What the Data Actually Revealed About Xiaolongbao
The top-scoring restaurant, Zun Ke Lai, hit a score of 24.32 — far ahead of every competitor. Its average dumpling weighed 27.1g. The skin measured just 0.72mm, roughly the thickness of a credit card. Yet, remarkably, it held together under 5.08g of soup and 12.42g of filling (Xtreme Foodies, 2015).
For comparison, Din Tai Fung — the globally known Taiwanese chain — scored a solid Class A score of 13.86. Its average skin was 1.04mm. Consistent, clean, reliable. Still, not the thinnest.
What does that tell us? Two things, specifically.
First, standardization and quality are not the same thing. Din Tai Fung has built a global brand on consistency. Every dumpling has 18 pleats. Every wrapper weighs exactly 21g. In many ways, it is the McDonald’s of xiaolongbao — and that is not necessarily a criticism. However, small Shanghai family shops, built on inherited recipes, can still out-perform the global chain when everything comes together.
Second, the numbers simply confirmed what locals already knew.

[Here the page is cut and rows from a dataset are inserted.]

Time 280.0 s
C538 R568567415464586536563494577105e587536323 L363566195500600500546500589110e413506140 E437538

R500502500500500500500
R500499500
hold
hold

Shanghai has hundreds of xiaolongbao shops. Most are average. Only a handful are truly extraordinary. Without a caliper, tourists often end up at the famous ones, rather than the best ones.
A Cultural Aside: Is This Very Western?
Here is an interesting question worth pausing on.
In the West, food criticism has a long tradition of trying to be objective. For instance, the Michelin Guide uses secret inspectors and a three-star scale. Similarly, wine rating systems like Robert Parker’s 100-point method reduce a personal experience to a number. In theory, these systems cut out personal bias. In practice, though, they simply create new kinds of hierarchy.
St. Cavish’s xiaolongbao index fits right into that tradition. Indeed, he says the goal was “a quantitative interpretation of the colloquial standards for a well-constructed soup dumpling” (St. Cavish, as cited in Sam Gaskin, 2015).
But here is the key difference. Chinese food culture has always had its own quality standards. The three-part rule — thin skin, plentiful soup, abundant filling — is not a Western idea. Rather, it is a folk standard passed down through generations of Shanghai diners. St. Cavish did not create those standards. Instead, he simply gave them a measuring tool.
In that sense, the index is less an outside view and more a cross-cultural bridge. He took Chinese folk wisdom and gave it a language that data lovers anywhere on earth could follow and respect.
That is, honestly, a pretty thoughtful thing to do.
Where to Eat Xiaolongbao in Shanghai Right Now (2025–2026)
The Index was researched back in 2013–2014. Shanghai’s food scene, however, moves fast. So here are the current top picks, updated for 2025–2026:
Lai Lai Xiao Long (来来小笼) Currently the top pick among serious food lovers. Specifically, the Tianjin Road location earned a Bib Gourmand in the Michelin Guide Shanghai 2025. Thin wrappers, a river of soup, crab roe options available. Go after 1:30 PM to avoid the lunch crowd. Address: 504 Tianjin Rd, Huangpu District.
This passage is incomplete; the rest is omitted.